Wickham, H., Averick, M., Bryan, J., Chang, W., McGowan, L., François, R., Grolemund, G., Hayes, A., Henry, L., Hester, J., Kuhn, M., Pedersen, T. L., Miller, E., Bache, S. M., Müller, K., Ooms, J., Robinson, D., Seidel, D. P., Spinu, V., Takahashi, K., Vaughan, D., Wilke, C., Woo, K., & Yutani, H. (2019). Welcome to the tidyverse. Journal of Open Source Software, 4(43), 1686. https://doi.org/10.21105/joss.01686

Wright, M. N., & Ziegler, A. (2017). ranger: A fast implementation of random forests for high dimensional data in C++ and R. Journal of Statistical Software, 77(1), 1–17. https://doi.org/10.18637/jss.v077.i01

Yu, G. (2024). ggplotify: Convert plot to ggplot object (R package version 0.1.2). https://CRAN.R-project.org/package=ggplotify

Zwillinger, D., & Kokoska, S. (2000). CRC standard probability and statistics tables and formulae. CRC Press.
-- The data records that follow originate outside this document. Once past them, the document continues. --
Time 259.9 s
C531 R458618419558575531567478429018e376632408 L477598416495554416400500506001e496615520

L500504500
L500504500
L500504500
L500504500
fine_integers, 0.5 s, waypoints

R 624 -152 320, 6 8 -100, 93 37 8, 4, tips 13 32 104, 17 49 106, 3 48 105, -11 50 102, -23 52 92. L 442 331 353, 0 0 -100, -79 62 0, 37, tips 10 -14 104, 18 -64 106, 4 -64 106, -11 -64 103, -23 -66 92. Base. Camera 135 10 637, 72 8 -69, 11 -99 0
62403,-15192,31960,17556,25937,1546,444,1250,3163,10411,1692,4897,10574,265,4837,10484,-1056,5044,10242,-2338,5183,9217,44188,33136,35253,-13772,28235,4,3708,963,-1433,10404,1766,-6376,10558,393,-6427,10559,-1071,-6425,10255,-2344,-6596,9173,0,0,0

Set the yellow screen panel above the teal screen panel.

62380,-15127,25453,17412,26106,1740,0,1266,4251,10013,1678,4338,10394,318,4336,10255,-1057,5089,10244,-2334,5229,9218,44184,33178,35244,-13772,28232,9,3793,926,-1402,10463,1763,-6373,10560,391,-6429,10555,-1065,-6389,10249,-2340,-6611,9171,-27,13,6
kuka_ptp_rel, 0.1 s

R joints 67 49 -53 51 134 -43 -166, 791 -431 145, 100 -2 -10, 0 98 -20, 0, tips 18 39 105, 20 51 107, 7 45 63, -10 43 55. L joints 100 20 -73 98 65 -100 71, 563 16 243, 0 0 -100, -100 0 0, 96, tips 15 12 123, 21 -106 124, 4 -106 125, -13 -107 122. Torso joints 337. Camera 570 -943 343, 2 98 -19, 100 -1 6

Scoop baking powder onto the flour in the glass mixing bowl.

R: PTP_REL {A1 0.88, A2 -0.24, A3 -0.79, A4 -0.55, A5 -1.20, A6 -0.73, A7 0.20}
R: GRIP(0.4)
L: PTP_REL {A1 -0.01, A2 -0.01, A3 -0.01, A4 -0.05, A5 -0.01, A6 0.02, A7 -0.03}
Appendix: AI Usage Statement

Claude (Anthropic) assisted with R code generation, error debugging, and document structuring during this project. Specifically, AI assistance was used to generate code chunks for the tidymodels classification pipeline, clustering visualisations using factoextra, PCA implementation using tidymodels recipes, and time series forecasting using the forecast package. AI tools also assisted with resolving package compatibility errors encountered during rendering.

All analytical decisions were made independently by the author. These include the choice of the five techniques and their justification within the Stransact business context, the construction and threshold selection for the High_Value_Engagement target variable, the interpretation of all model outputs and performance metrics, the naming and commercial interpretation of the four engagement clusters, and the integrated recommendation in Section 10. Every result was reviewed, validated and interpreted by the author before inclusion. The data was extracted, anonymised and prepared by the author from Stransact’s internal operating systems.